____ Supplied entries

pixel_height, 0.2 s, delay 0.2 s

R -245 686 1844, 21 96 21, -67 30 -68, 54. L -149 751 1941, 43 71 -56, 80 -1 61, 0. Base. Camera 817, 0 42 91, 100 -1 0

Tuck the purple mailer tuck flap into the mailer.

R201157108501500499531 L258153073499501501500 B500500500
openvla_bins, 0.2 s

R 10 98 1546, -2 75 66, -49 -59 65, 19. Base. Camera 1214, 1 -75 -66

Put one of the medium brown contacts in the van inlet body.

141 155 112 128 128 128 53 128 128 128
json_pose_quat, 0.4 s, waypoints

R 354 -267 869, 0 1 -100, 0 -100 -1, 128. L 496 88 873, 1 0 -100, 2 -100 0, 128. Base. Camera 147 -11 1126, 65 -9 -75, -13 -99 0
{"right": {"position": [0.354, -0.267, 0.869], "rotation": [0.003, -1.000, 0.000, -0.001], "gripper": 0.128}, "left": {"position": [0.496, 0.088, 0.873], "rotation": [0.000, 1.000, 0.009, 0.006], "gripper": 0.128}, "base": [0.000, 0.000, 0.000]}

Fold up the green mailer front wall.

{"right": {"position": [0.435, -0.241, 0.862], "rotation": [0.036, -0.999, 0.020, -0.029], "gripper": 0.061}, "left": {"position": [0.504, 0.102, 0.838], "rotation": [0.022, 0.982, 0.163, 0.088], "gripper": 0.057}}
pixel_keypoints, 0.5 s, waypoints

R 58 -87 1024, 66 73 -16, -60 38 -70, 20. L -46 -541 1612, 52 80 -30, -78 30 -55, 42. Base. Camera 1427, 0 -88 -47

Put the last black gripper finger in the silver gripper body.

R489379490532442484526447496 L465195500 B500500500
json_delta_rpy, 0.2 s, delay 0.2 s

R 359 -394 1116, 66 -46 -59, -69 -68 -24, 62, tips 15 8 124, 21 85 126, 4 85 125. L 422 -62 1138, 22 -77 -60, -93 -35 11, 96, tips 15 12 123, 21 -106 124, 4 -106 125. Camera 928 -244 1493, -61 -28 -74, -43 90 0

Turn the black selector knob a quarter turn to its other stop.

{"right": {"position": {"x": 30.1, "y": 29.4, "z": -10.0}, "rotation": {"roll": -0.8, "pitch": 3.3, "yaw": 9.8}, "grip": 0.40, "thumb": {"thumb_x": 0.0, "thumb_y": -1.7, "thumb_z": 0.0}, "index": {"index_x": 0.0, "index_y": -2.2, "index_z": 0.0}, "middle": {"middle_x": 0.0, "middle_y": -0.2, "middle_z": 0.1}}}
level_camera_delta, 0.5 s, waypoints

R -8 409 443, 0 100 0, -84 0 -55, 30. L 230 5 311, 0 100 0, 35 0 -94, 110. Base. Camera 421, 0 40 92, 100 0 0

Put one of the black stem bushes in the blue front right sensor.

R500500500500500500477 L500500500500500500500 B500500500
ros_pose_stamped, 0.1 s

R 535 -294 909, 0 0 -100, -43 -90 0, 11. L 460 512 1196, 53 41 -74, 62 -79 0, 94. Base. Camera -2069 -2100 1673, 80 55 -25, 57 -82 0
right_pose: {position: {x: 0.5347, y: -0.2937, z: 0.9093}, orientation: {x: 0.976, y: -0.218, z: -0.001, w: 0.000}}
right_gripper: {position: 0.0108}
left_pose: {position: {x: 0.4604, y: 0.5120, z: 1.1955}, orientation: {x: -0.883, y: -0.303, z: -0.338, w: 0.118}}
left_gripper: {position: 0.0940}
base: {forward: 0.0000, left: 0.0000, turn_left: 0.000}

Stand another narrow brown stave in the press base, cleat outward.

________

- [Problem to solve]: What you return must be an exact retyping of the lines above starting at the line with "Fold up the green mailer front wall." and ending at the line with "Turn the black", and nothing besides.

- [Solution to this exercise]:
Fold up the green mailer front wall.

{"right": {"position": [0.435, -0.241, 0.862], "rotation": [0.036, -0.999, 0.020, -0.029], "gripper": 0.061}, "left": {"position": [0.504, 0.102, 0.838], "rotation": [0.022, 0.982, 0.163, 0.088], "gripper": 0.057}}
pixel_keypoints, 0.5 s, waypoints

R 58 -87 1024, 66 73 -16, -60 38 -70, 20. L -46 -541 1612, 52 80 -30, -78 30 -55, 42. Base. Camera 1427, 0 -88 -47

Put the last black gripper finger in the silver gripper body.

R489379490532442484526447496 L465195500 B500500500
json_delta_rpy, 0.2 s, delay 0.2 s

R 359 -394 1116, 66 -46 -59, -69 -68 -24, 62, tips 15 8 124, 21 85 126, 4 85 125. L 422 -62 1138, 22 -77 -60, -93 -35 11, 96, tips 15 12 123, 21 -106 124, 4 -106 125. Camera 928 -244 1493, -61 -28 -74, -43 90 0

Turn the black selector knob a quarter turn to its other stop.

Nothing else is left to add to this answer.